New Brunswick

Kennebecasis firefighters try to shed toxins working up sweat in detox box

A special detox box where firefighters can sweat out the dangerous chemicals they absorb at fire scenes has been introduced to the Kennebecasis Valley Fire Department.

Department is first in New Brunswick with unit that helps firefighters rid bodies of poisons

"A modern residential structure fire contains over 800 chemicals"


4 years agoVideo
A new detox unit for firefighters is now available for members of the Kennebecasis Valley fire dept. 0:45

A special detox box where firefighters can sweat out the dangerous chemicals they absorb at fire scenes has been introduced to the Kennebecasis Valley Fire Department.

The new detoxification unit, the first of its kind in New Brunswick, is for helping firefighters remove toxins and smoke from their bodies.

It was kind of a badge of honour. The dirtier your gear was, you were the harder working firefighter.- John Codling, captain and vice-president of firefighters local

The wooden box is six feet long and eight feet tall and contains infrared heaters and stationary bikes.

"The purpose for that is to create a very profuse and intense sweat from them, which is going to help to remove those toxins through the pores of their system in the form of perspiration," said Bill Ireland, the Kennebecasis fire chief.

"Despite the protective equipment that firefighters wear at an emergency incident, they still are exposed to numerous carcinogens and toxic chemicals that are in the atmosphere."

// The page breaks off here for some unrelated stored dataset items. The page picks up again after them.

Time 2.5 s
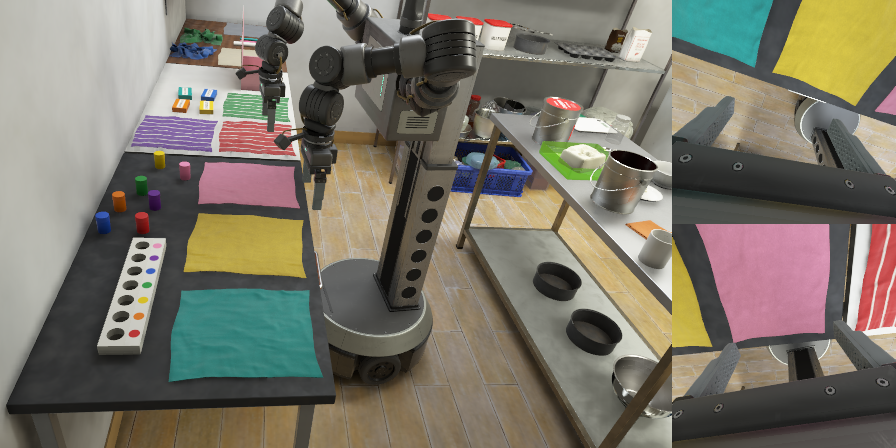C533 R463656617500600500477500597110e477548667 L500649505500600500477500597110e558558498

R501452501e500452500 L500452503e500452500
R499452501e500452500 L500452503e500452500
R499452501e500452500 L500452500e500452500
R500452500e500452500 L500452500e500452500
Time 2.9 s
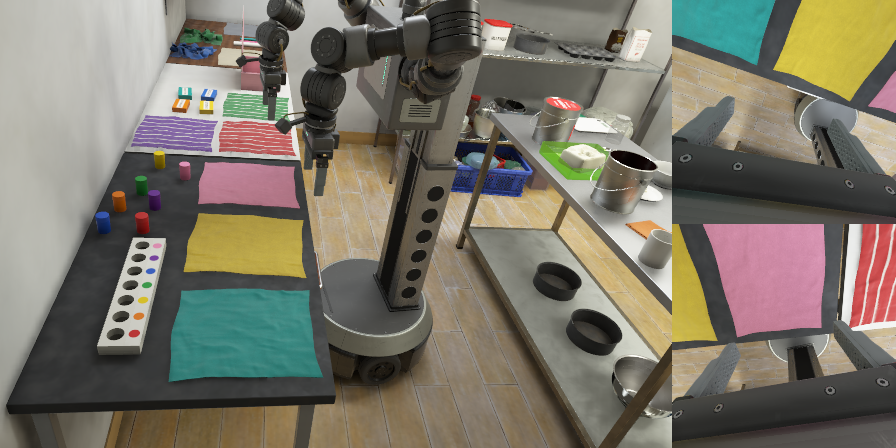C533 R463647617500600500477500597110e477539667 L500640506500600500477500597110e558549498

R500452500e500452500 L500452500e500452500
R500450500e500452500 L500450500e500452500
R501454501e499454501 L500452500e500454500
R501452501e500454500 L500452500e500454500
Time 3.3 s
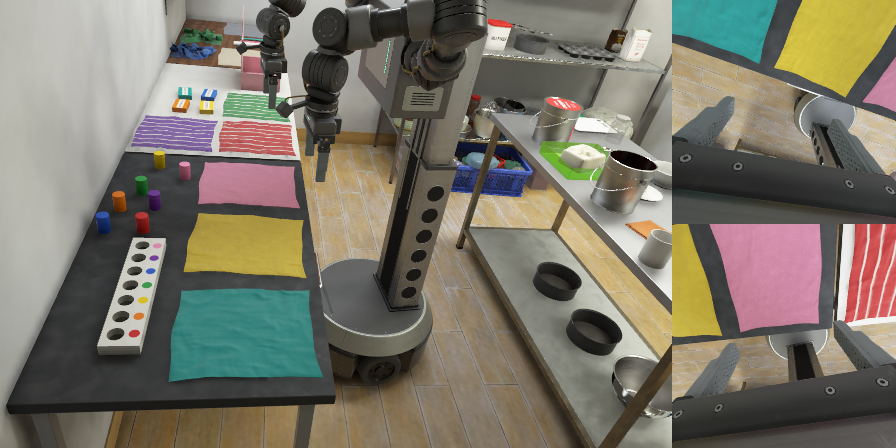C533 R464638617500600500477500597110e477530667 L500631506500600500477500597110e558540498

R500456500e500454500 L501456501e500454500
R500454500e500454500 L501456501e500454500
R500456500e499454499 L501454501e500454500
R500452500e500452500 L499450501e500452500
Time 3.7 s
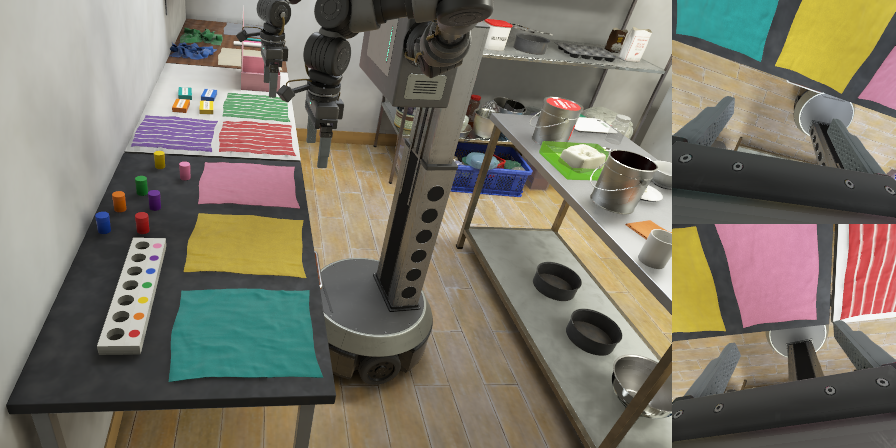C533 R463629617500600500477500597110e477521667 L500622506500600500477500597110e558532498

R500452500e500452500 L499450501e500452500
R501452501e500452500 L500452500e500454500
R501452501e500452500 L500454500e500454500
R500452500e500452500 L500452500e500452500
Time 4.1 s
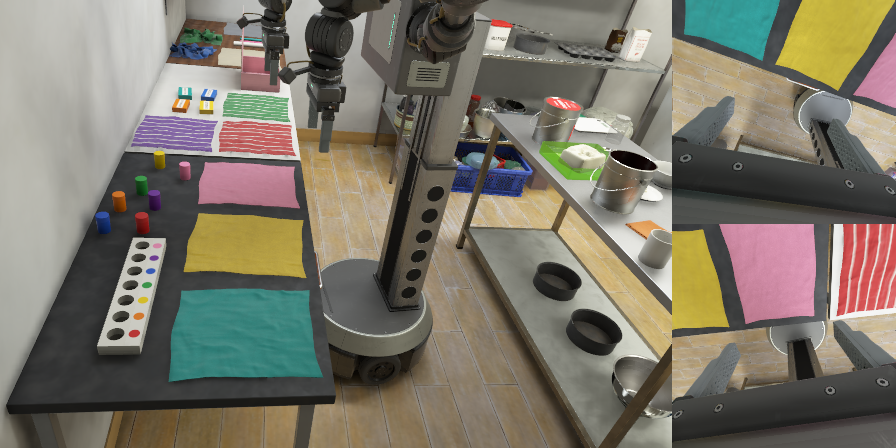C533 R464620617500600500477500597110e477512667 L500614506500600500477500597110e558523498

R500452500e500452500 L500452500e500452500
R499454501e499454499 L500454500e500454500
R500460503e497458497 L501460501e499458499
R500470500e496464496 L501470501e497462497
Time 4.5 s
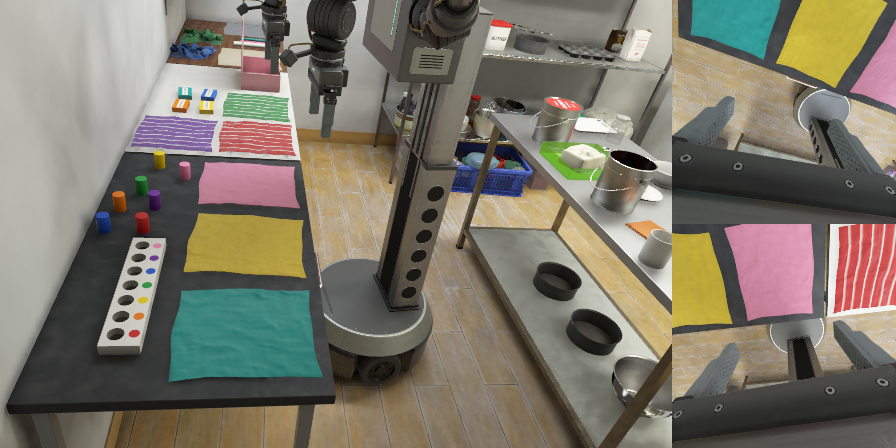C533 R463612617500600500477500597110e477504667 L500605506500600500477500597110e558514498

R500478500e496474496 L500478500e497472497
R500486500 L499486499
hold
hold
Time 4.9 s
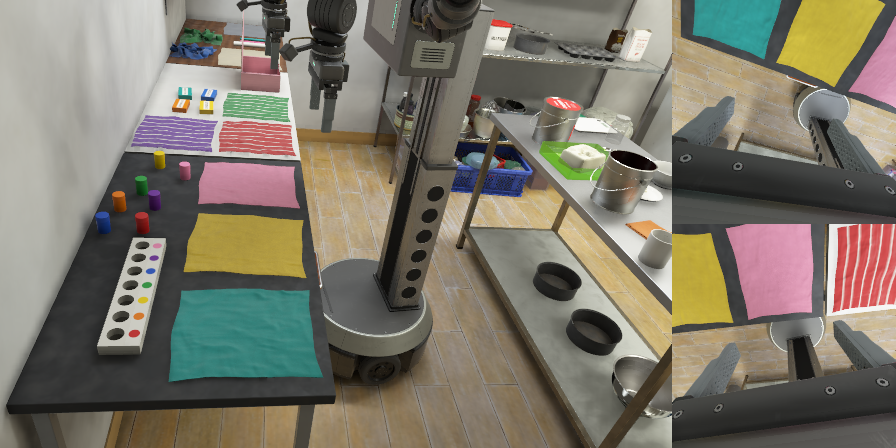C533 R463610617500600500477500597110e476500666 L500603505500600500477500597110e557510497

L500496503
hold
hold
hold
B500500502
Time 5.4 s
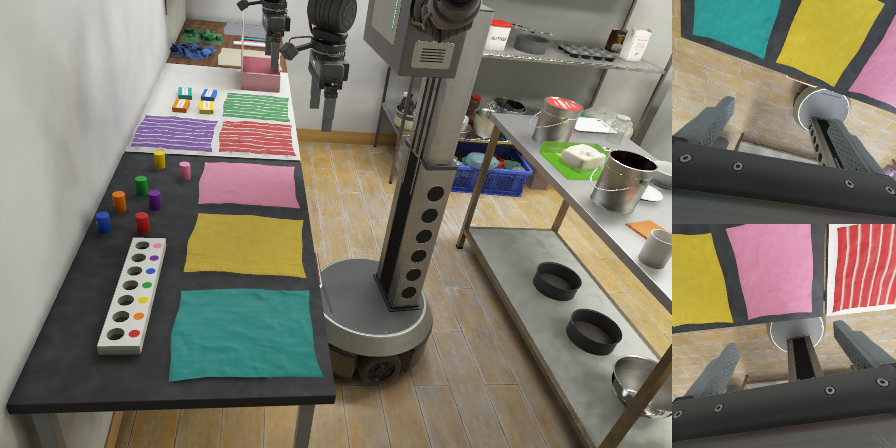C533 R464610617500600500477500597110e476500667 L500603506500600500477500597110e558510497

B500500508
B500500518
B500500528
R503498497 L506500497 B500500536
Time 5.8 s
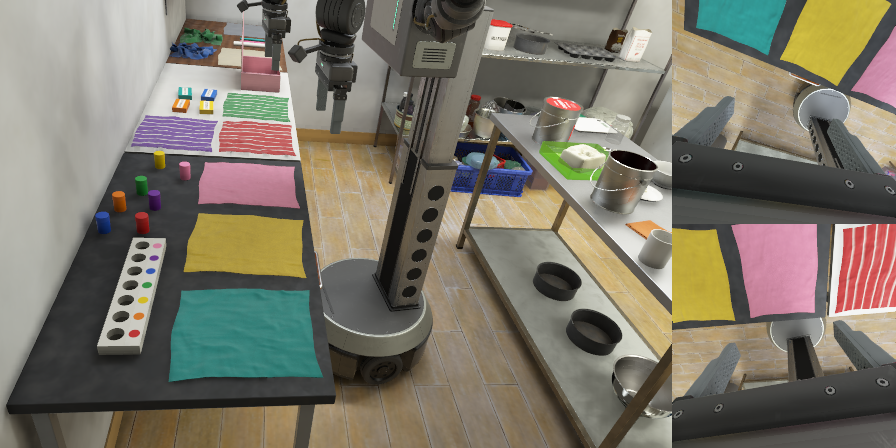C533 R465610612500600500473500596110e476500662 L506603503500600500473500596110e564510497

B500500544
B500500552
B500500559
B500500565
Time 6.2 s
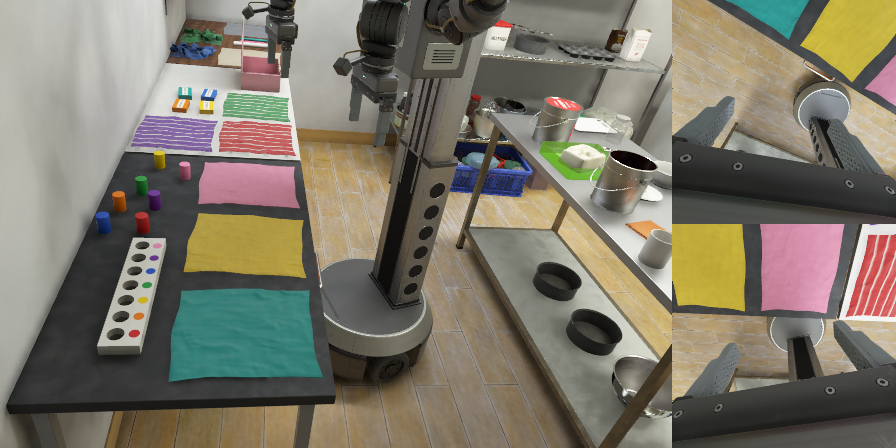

A fire at a modern residence can involve more than 800 chemicals, and they can be absorbed through the skin, he said.

Bill Ireland, fire chief of the Kennebecasis Valley Fire Department, introduces the detox unit. (Brian Chisholm/CBC)

Despite best efforts over the years, the department has not been immune to toxins, Ireland said. Members have been diagnosed with what are recognized as occupation-specific injuries, such as certain types of cancer, Ireland said. 

Capt. John Codling, vice-president of Local 3591 of the International Association of Fire Fighters, said he's counted 10 firrefighters who have developed cancer during his 29 years as a firefighter, and some of them died.

"It was kind of a badge of honour," said Codling, who has been with the Kennebecasis department for 20 years. "The dirtier your gear was, you were the harder-working firefighter.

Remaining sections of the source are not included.